A lot of us have undergone an X-ray at some point, whether at the dentist’s clinic or the physician’s office. Now, astronauts circling the Earth have demonstrated that it’s feasible to perform an X-ray in outer space. This initiative will assist upcoming space pioneers in identifying and tracking medical issues, ranging from fractures and sprains to indications of bone decalcification, while they are in orbit.

Recently, team members aboard the Fram2 mission took to social media to present the first-ever medical X-ray image captured in space. The photograph is a monochrome scan of a hand adorned with a ring, reminiscent of the initial X-ray image ever created, 130 years ago, by physicist Wilhelm Roentgen, of his wife’s hand. The recent X-ray image was captured in microgravity, inside a four-person spacecraft traveling at orbital speeds of 17,500 miles per hour, approximately 200 miles above the Earth’s surface.

The in-flight body imaging was part of the SpaceXray initiative, which encompassed one of 22 scientific experiments conducted by astronauts during the Fram2 mission. Managed by SpaceX, Fram2 was the inaugural human spaceflight expedition to embark on a polar orbit, circling the planet from pole to pole. The mission name Fram2 is derived from the Norwegian vessel “Fram,” known for being the first to transport explorers to the Arctic and Antarctic regions in the late 19th century.

The body imaging serves as a preliminary demonstration that medical X-ray imaging can be performed within the unique conditions of outer space. Lonnie Petersen, a co-investigator on the SpaceXray initiative, is an associate professor in MIT’s Department of Aeronautics and Astronautics, specializing in space physiology and the consequences of space travel on the human body. Petersen played a key role in defining and developing the protocols surrounding the SpaceXray project, collaborating with institutional partners including Stanford University and the Mayo Clinic, along with X-ray equipment manufacturers KA and MinXray.

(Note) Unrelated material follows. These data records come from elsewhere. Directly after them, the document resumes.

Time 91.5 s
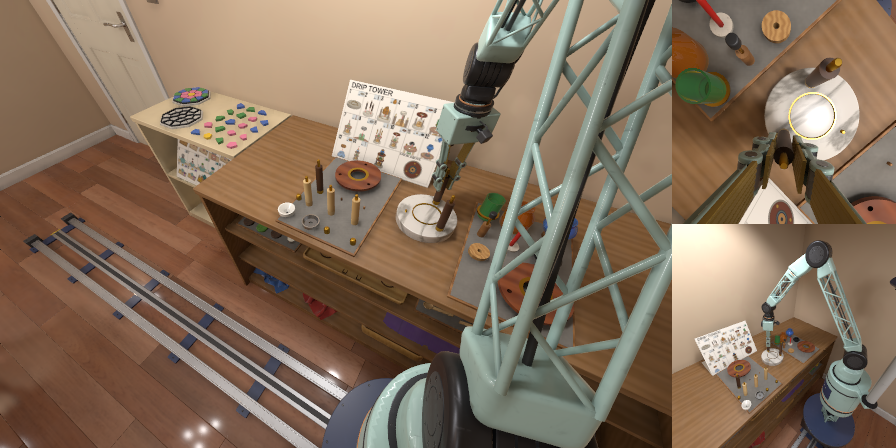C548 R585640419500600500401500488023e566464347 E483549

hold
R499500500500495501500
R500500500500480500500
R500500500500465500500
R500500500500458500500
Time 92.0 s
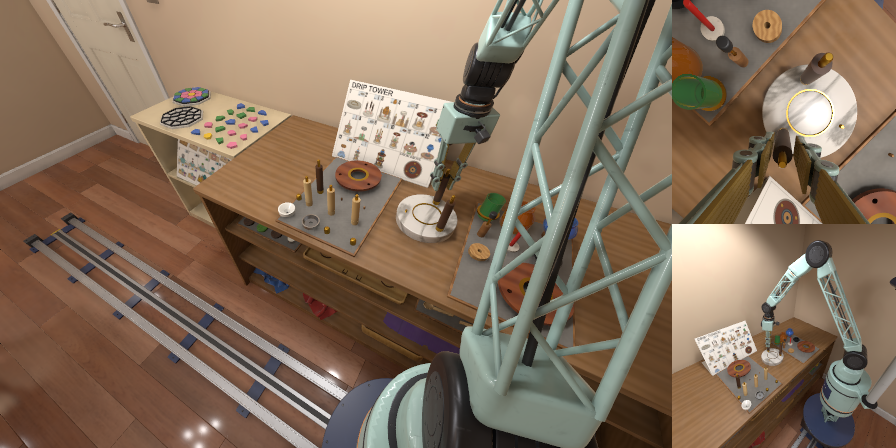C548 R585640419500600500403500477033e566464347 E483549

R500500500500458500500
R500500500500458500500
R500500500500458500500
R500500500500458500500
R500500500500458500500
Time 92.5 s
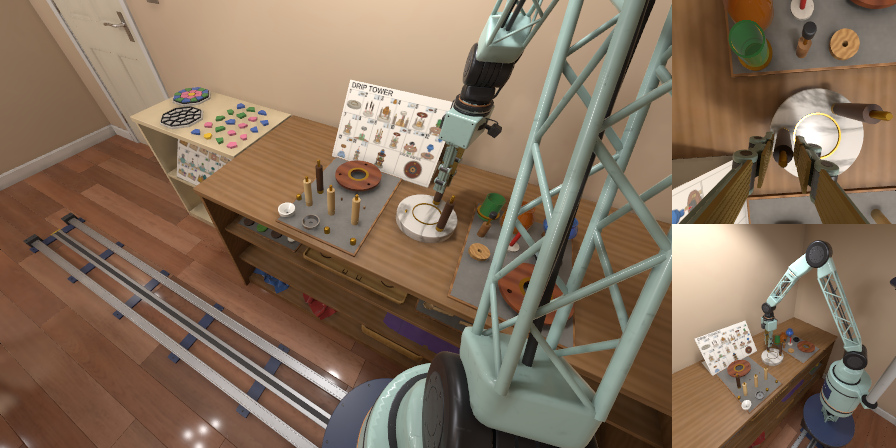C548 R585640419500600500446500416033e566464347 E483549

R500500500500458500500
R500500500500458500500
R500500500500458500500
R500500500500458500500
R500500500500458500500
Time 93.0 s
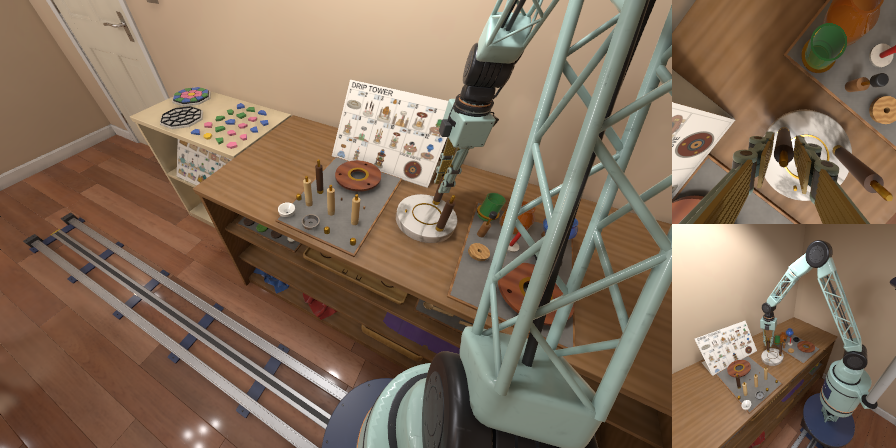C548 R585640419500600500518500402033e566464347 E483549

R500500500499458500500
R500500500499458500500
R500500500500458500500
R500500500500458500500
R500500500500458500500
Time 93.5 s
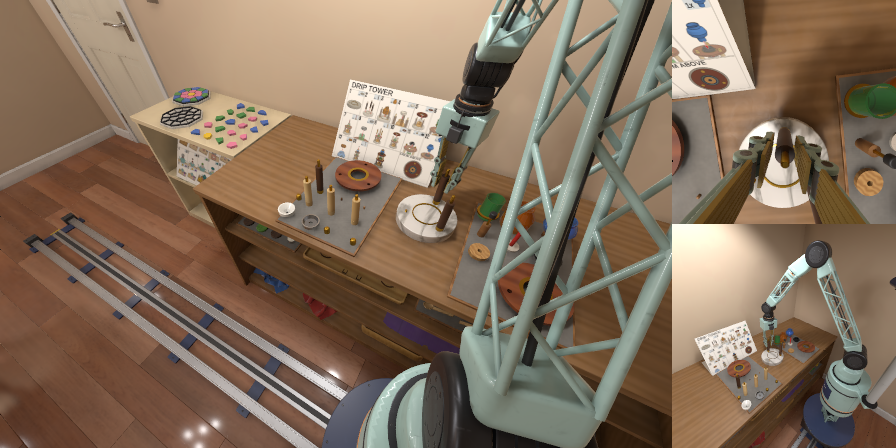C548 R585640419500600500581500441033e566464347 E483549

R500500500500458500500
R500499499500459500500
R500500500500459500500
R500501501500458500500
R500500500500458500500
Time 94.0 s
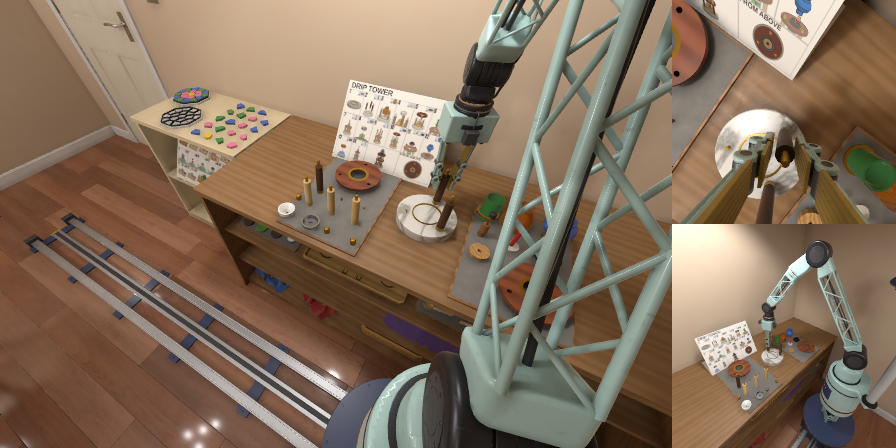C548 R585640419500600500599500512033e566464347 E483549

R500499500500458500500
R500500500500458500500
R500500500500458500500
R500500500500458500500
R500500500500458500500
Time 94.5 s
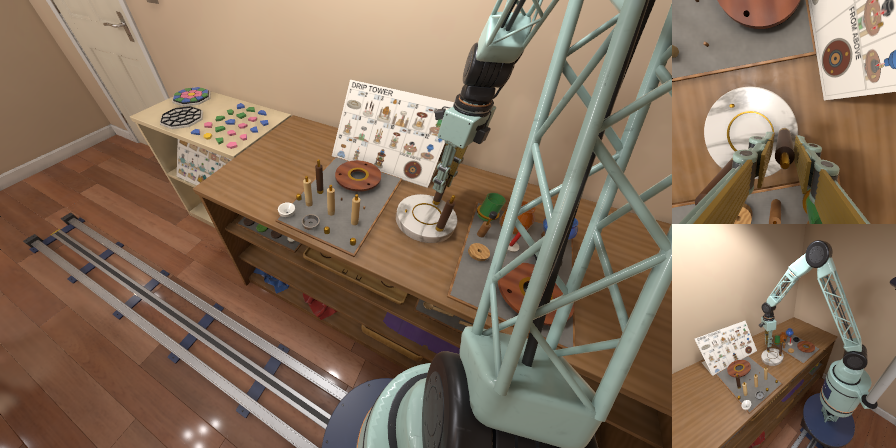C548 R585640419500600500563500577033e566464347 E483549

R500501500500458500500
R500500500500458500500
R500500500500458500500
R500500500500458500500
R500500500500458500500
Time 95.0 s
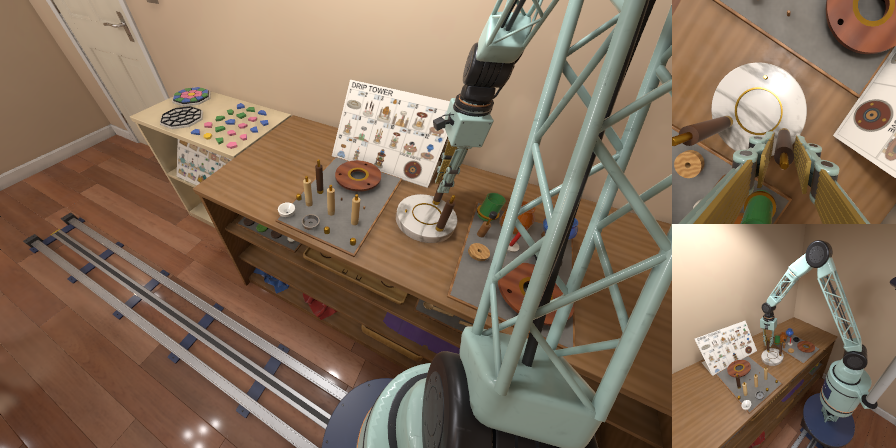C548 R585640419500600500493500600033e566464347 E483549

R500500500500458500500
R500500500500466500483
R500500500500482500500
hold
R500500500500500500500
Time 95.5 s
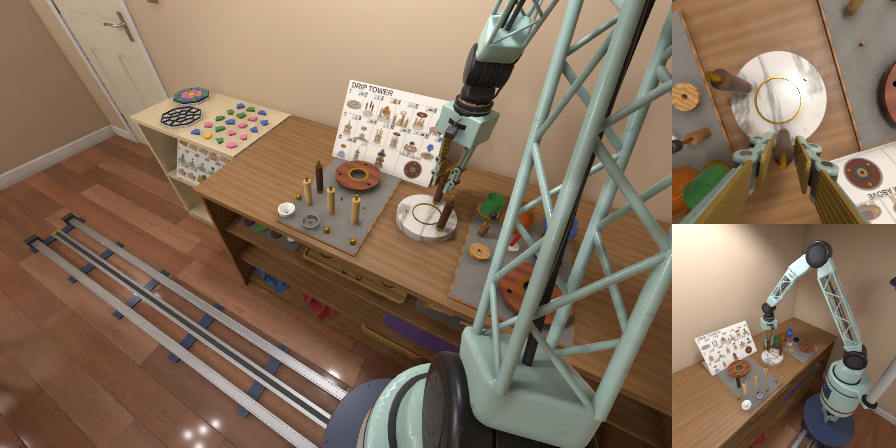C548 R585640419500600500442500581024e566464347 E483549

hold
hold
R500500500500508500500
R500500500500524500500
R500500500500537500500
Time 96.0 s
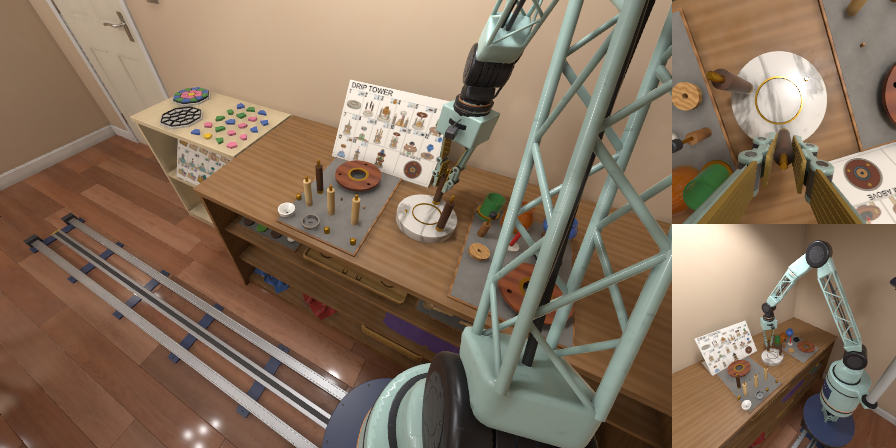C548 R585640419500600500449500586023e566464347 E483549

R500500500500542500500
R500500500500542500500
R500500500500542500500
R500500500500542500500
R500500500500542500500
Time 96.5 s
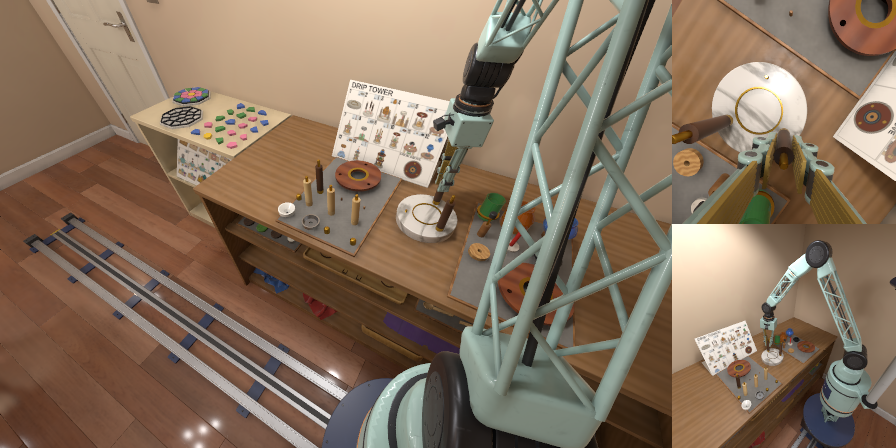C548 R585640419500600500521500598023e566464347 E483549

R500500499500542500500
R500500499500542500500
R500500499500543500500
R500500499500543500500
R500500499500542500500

Petersen spoke with MIT News about how these pioneering in-orbit X-ray images could facilitate the successful and healthy continuation of long-term missions in space.

Q: What difficulties arise when taking an X-ray in space compared to on Earth?

A: There are numerous challenges involving the equipment, techniques, and subjects being imaged.

To have equipment approved for spaceflight, it must be compact and as lightweight as possible. Additionally, there are heightened safety protocols since all devices operate within a confined area. These elevated requirements propel technological advancement. I often claim that space serves as our best catalyst for technology — and this holds true for medical technology as well.

For this endeavor, we utilized a portable, specialized X-ray generator and detector designed by MinXray and KA Imaging for battlefield applications, adapting it for use in space.

Regarding methods, I was initially concerned that heightened background radiation might degrade the image quality to a level below clinical standards. However, the first images we have received from space indicate that the quality is excellent. I am eager to conduct a more in-depth analysis of the entire set of images.

We aim for the X-rays to pass directly through the body part in question. This necessitates precise alignment of both the equipment and the subject. As one might expect, positioning a floating subject proves to be more challenging. We will quantify any potential effects of this and incorporate that information for future improvements.

Furthermore, we do not have radiologists or technicians in space. The procedures must be straightforward and resilient enough for a non-specialist to handle.

Finally, regarding subjects: Travel to space significantly affects the human body. Blood and fluids are no longer drawn downward by gravity; instead, they become evenly distributed, leading to changes in local pressures and perfusion. The cardiovascular system and brain experience changes over time. The mechanical unloading of the body results in muscle atrophy and bone decalcification, along with reduced exercise capacity. Given that this mission lasted only 3.5 days, the crew probably didn’t experience many negative effects. However, with an X-ray, we can now assess bone health in space, something we’ve never been able to do before. We can also evaluate potential fluid accumulation in the lungs or investigate illnesses in the abdomen.

I’ll also switch from my physician role to my engineering perspective: X-rays serve as a valuable tool for nondestructive testing of hardware in aviation (and other fields). This project enhances our diagnostic capabilities in space, not only for human subjects but also for equipment.

Q: How did the Fram2 crew manage it?

A: The crew was trained to take X-rays within a single afternoon. It was executed using a train-the-trainer approach. The protocol was established beforehand, and the crew recorded images of one another, verified the quality, and stored the resulting images. We have seen only one image up to this point, but we are truly impressed with the quality, skills, and commitment to advancing science demonstrated by the crew.

Q: What insights will you gain from these initial images?

A: First and foremost, this was a technology demonstration: Is it even feasible to perform this in space? We are eager to analyze all the images, but preliminary data indicates that we absolutely can. Next, we will conduct a detailed evaluation to extract all the insights possible concerning current capabilities as well as future steps. The team is certainly enthusiastic about pushing this research forward and exploring even more groundbreaking developments.